1. Backstory: Quando conhecemos os antecedentes de um personagem seus defeitos se


tornam mais compreensíveis e fica bem mais fácil aceitar as suas ações e escolhas,
mesmo quando elas envolvem o cometimento de algum crime.
2. Motivos nobres: Outra maneira de humanizar um anti-herói é dar a ele motivos
nobres, ou em outras palavras, justificar os meios através dos fins.
3. Traços redentores: É comum, também, os anti-heróis demonstrarem pequenos
momentos redentores, que minimizarão todo o mal que ele já cometeu. Uma
demonstração de sensibilidade ou de empatia, a exposição de uma fraqueza, algum
tipo de sofrimento pelo qual ele passe, etc.
4. Colocá-lo ao lado de um vilão clássico: Construir um vilão que seja muito mais imoral
que o anti-herói em questão também é essencial para que ele nos conquiste.

Por exemplo

Vamos pegar o personagem da série Dexter (se não conhecê-lo, tente observar esses 4
pontos na trajetória de outros anti-heróis). Apesar do fato dele ser um serial killer esse
seu terrível lado não o impediu de ser aclamado pelo público e até visto como um
“serial killer do bem”, e isso se deve (além da excelente atuação de Michael C. Hall) à
excelente construção do personagem.

1) Dexter Morgan tem um passado muito trágico, que envolve a morte de sua mãe;

2) O personagem desenvolveu um código ético próprio, no qual ele só se permitia


assassinar “pessoas ruins”. Já que ele nunca conseguiu livrar-se do impulso de matar,
sua ética dá a ele uma forma compensar o mal que faz, e funciona como um motivo
“nobre”;

3) São vários os momentos redentores que cativam o público e humanizam o serial


killer: Os momentos com seu filho, sua reação após a morte da esposa (é spoiler?
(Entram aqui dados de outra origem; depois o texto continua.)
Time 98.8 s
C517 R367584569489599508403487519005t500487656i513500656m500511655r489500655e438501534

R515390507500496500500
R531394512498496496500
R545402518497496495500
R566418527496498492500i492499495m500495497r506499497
É, mas já
fazem quase 10 anos, então não reclamem), sua relação com a irmã, seus momentos de
fraqueza, etc.;

4) Como dito no item 2, os roteiristas foram muito bem sucedidos em deslocar o papel
de vilão para as pessoas sob o radar de Dexter. Assassinos, sequestradores,
estupradores, pedófilos, pessoas que fazem mal a inocentes. E assim, o serial killer se
torna heróico ao reservar as lâminas de sua coleção de facas para essas pessoas, que
dentro de sua ética são piores que ele, promovendo uma espécie de limpeza social.

E é através desse discurso que uma pessoa completamente imoral (ou talvez amoral, no
caso de um psicopata) e criminosa consegue erguer-se ao posto de herói.